Of Blood and Sweat owes much to these men. The book covers events and people that both Bennett and Harding covered numerous times in their scholarship. I am thrilled to be able to retake a journey for which these two men served as my first guides, as I am also thrilled to be able to contribute something of my own to that journey. History is continually being rewritten as historical finds are made. More is available to me now, as I reconsider the formative years of America, than was available to Bennett and Harding when they wrote. While Of Blood and Sweat updates and corrects the historical account of Black Americans, it also adds to this account insights from my own scholarship. And, the book applies the historical record of how Black lives mattered in building White power and wealth to issues central to public discourse today, such as police brutality, income inequality, and reparations, that were not as central to the public discourse when Bennett and Harding wrote.
History, it is said, is written by the victors. And Black folks, more often vanquished than victorious, have only infrequently woven their own place into the fabric of the American story. Of Blood and Sweat seeks to do justice to the many ways in which Black Americans have fundamentally contributed to and shaped the American story. Of Blood and Sweat is not a top-down story of American triumphalism and exceptionalism. It is a bottom-up people’s account of how this American story was fashioned and molded based on the presence of a marginalized group considered unworthy and undeserving of full inclusion.

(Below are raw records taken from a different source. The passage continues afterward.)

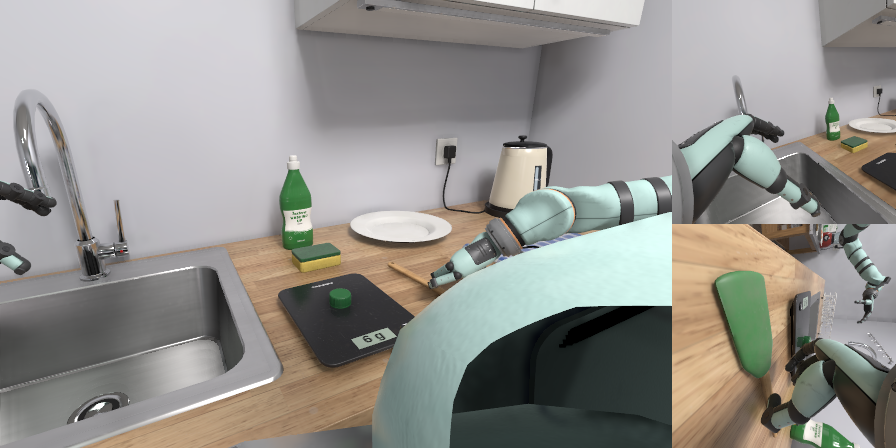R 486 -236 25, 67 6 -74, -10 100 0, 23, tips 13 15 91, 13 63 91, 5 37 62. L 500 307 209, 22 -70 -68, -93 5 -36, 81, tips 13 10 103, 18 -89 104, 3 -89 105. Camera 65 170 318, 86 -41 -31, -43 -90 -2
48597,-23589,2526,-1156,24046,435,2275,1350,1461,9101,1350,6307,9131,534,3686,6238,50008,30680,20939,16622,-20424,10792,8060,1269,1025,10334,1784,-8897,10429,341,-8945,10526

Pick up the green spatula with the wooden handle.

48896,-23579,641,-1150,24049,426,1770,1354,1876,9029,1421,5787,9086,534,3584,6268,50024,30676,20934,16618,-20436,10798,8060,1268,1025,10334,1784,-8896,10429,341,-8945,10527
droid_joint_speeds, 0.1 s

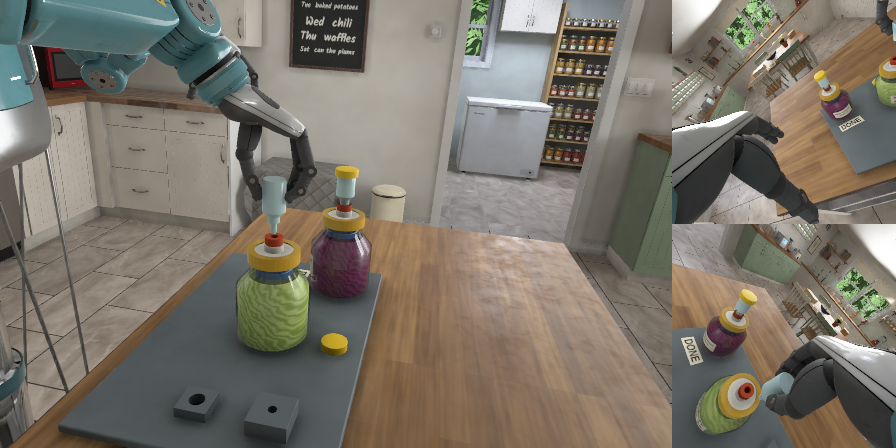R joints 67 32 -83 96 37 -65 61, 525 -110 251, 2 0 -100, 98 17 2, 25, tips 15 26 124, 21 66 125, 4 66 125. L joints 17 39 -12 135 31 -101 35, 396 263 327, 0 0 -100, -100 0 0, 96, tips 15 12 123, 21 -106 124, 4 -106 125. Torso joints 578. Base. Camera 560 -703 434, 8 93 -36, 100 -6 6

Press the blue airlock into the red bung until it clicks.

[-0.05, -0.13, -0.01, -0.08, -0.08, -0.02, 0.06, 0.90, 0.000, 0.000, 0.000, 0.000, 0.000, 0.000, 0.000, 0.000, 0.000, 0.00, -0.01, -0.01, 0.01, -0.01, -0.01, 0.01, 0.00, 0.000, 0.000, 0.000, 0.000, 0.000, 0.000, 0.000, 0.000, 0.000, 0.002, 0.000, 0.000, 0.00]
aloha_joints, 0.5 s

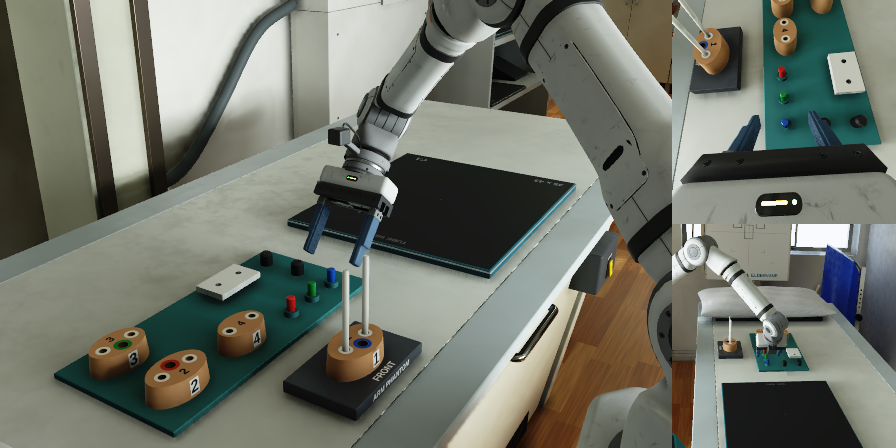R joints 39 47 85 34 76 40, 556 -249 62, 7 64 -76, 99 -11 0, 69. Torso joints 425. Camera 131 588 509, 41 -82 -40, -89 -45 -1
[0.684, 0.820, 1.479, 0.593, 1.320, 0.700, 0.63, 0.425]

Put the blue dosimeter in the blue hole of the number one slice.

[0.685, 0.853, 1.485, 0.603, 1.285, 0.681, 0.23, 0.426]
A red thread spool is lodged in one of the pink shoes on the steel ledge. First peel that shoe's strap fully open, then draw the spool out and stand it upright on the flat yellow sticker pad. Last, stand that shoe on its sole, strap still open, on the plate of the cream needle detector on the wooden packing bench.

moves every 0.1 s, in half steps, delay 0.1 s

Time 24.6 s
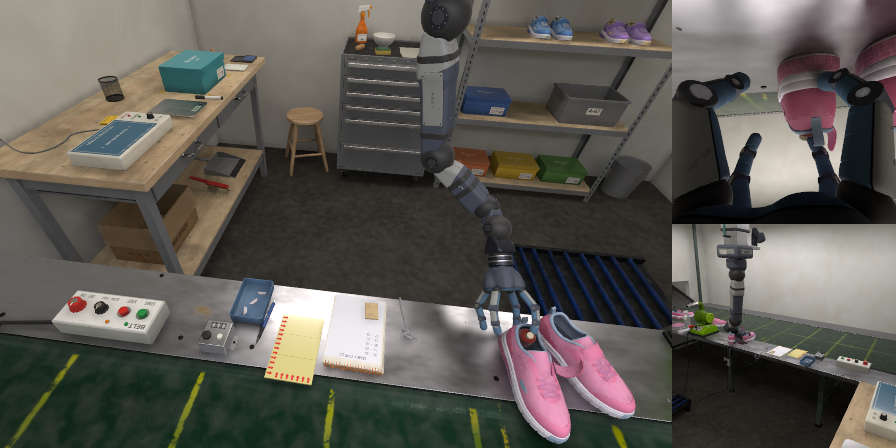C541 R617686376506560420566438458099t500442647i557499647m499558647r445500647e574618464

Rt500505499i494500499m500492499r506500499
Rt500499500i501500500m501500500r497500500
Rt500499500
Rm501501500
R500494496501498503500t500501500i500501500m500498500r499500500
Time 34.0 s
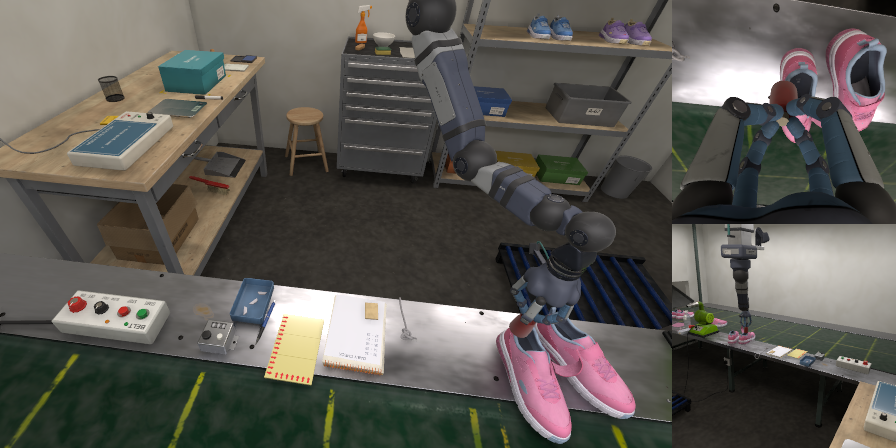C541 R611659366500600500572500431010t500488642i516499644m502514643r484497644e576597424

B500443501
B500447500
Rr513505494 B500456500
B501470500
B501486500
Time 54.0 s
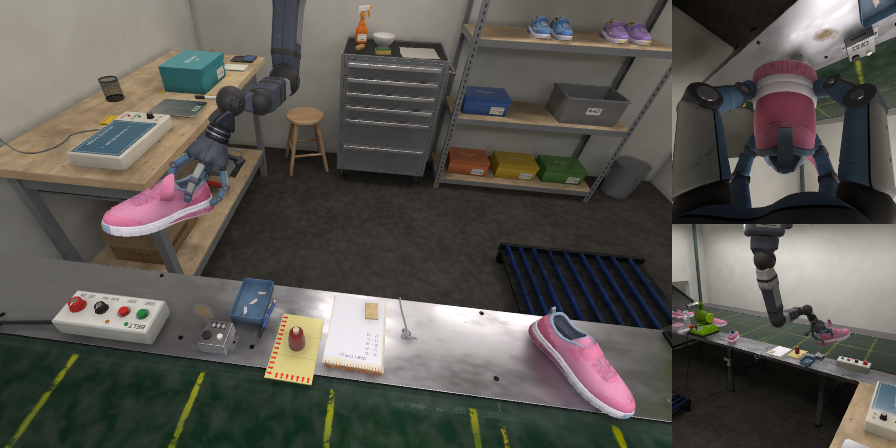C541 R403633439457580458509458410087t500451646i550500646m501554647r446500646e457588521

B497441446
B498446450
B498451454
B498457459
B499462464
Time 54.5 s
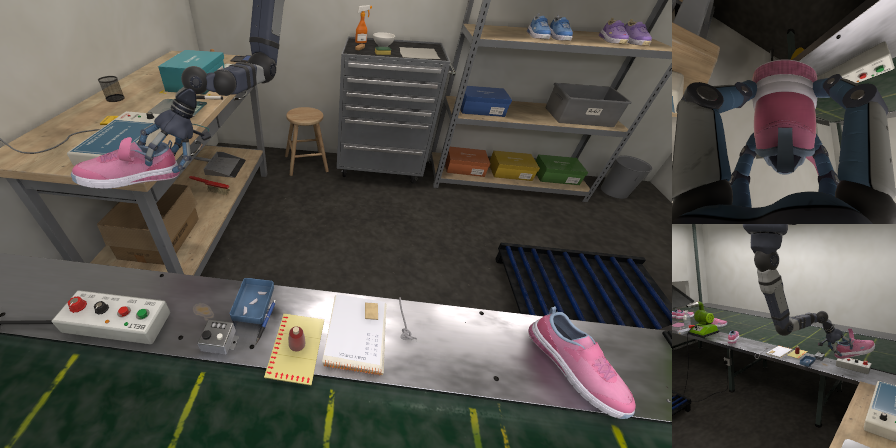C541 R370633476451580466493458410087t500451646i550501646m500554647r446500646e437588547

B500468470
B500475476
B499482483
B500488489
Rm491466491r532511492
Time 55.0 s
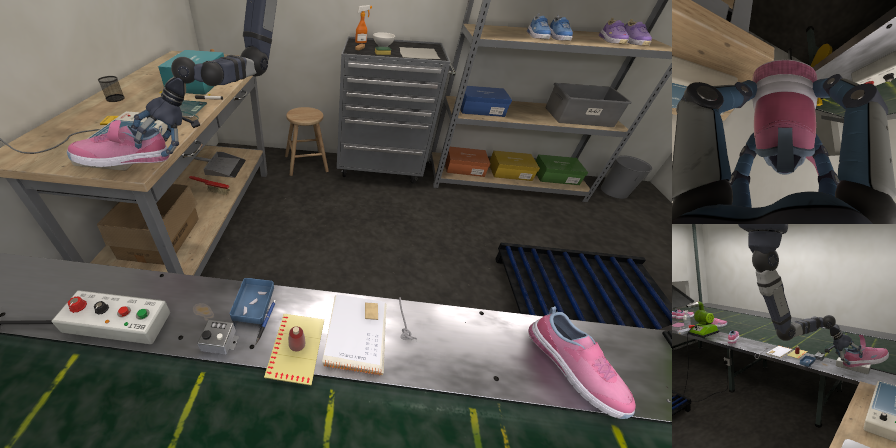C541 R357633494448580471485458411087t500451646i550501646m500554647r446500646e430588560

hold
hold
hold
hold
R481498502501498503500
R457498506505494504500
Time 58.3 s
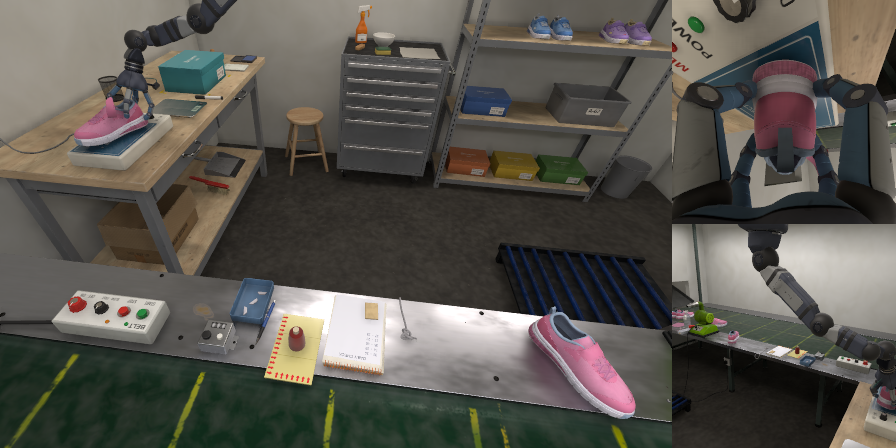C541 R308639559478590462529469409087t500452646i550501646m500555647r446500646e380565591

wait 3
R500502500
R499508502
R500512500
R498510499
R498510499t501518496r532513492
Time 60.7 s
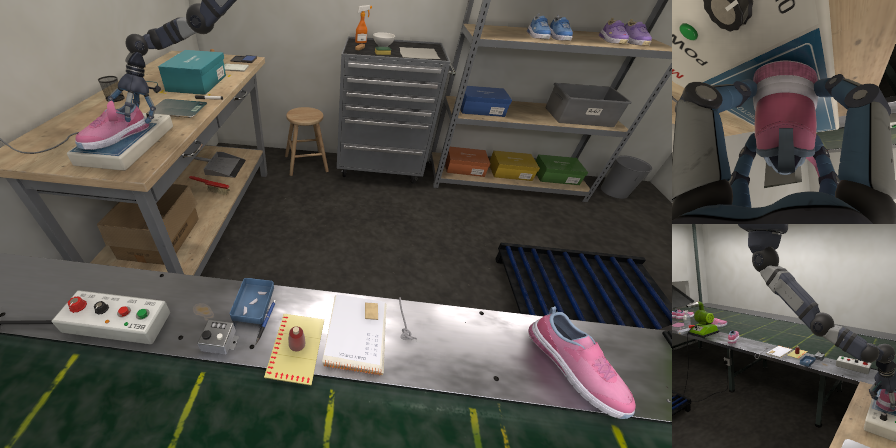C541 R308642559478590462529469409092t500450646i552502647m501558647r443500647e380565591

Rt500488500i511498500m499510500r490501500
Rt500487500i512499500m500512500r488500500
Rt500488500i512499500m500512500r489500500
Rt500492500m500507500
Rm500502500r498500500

That said, I am mindful that Of Blood and Sweat does not account for all the marginalized groups that form the warp and weft of the American fabric. Notably absent in this present account is the full story of Native Americans, the story of Whites who were not part of the ruling class, and the story of women. Their stories are essential. Fortunately, there are scholars better equipped than I am, researching and telling these stories.

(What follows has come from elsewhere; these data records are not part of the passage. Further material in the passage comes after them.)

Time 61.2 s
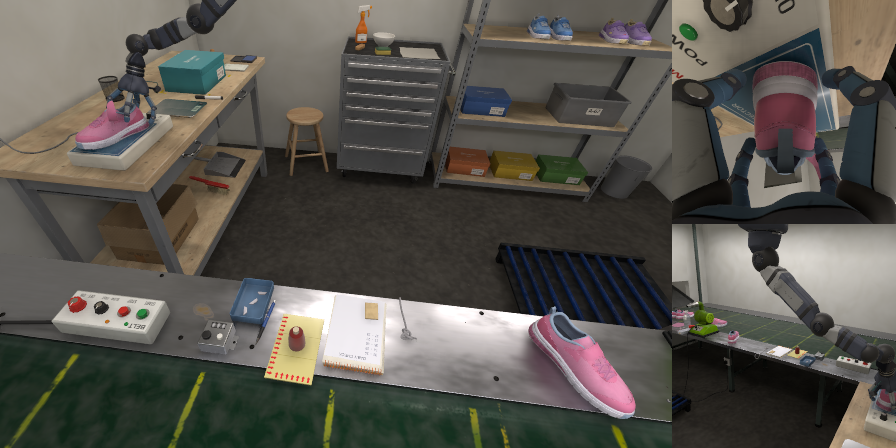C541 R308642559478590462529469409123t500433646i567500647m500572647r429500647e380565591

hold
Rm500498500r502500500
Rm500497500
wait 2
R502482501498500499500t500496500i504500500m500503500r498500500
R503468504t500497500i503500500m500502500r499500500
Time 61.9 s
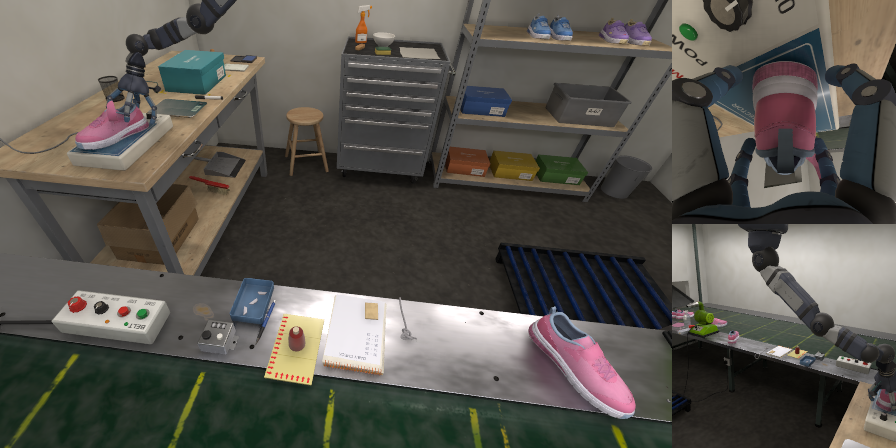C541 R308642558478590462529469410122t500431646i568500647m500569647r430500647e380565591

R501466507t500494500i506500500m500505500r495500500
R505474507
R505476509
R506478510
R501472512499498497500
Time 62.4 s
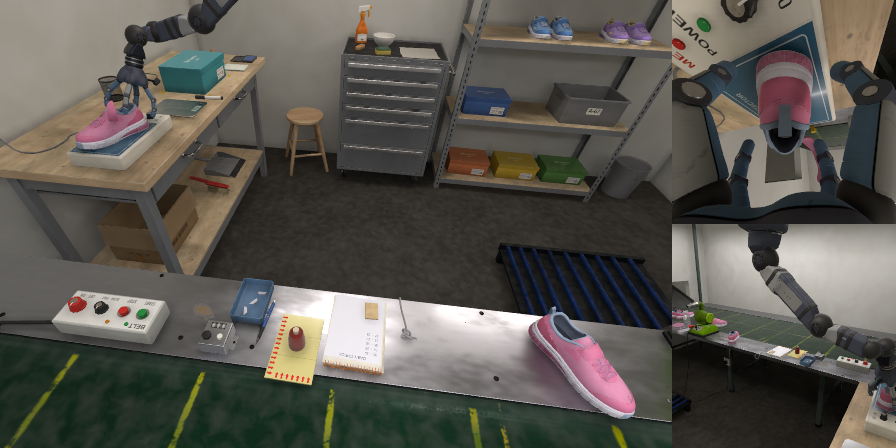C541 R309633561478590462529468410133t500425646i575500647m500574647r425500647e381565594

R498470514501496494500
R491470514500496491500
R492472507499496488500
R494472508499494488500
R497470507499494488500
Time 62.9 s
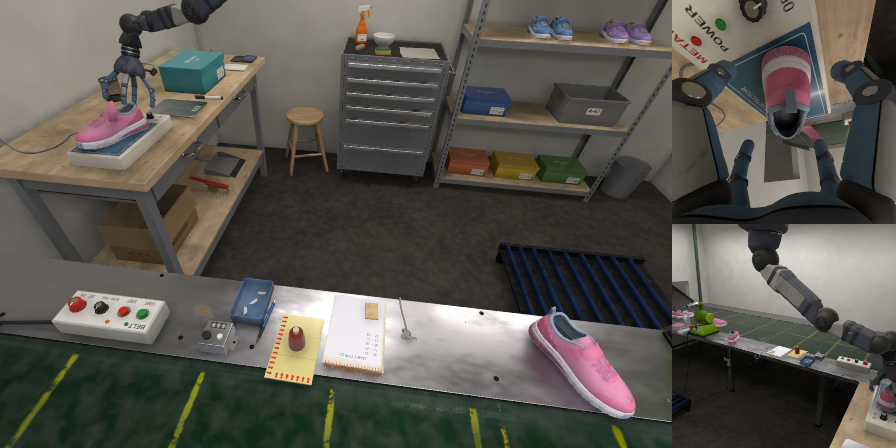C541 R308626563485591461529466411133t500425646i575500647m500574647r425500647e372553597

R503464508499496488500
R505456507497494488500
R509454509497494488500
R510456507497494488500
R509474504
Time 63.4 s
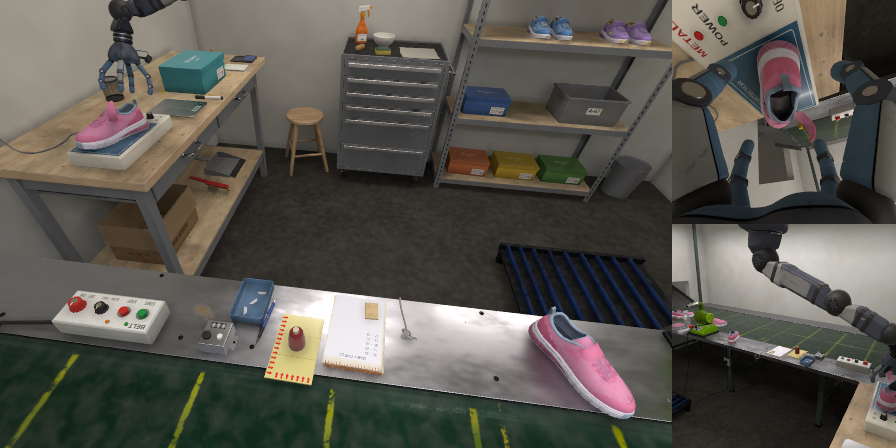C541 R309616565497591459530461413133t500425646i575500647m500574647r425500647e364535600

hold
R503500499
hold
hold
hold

I strongly support reparations to Black Americans, for having suffered many decades of slavery, then endured the brutality of post-slavery America to the present day. But Of Blood and Sweat is not written simply to make that case, nor to make the case to eliminate or reduce wealth inequality, nor to completely refashion American policing, all of which I also strongly support. Still, it’s my hope that Of Blood and Sweat tells a powerful tale about how Black Americans helped to build White power and wealth while never receiving their fair share and, in so doing, contributes to discussion of these important issues.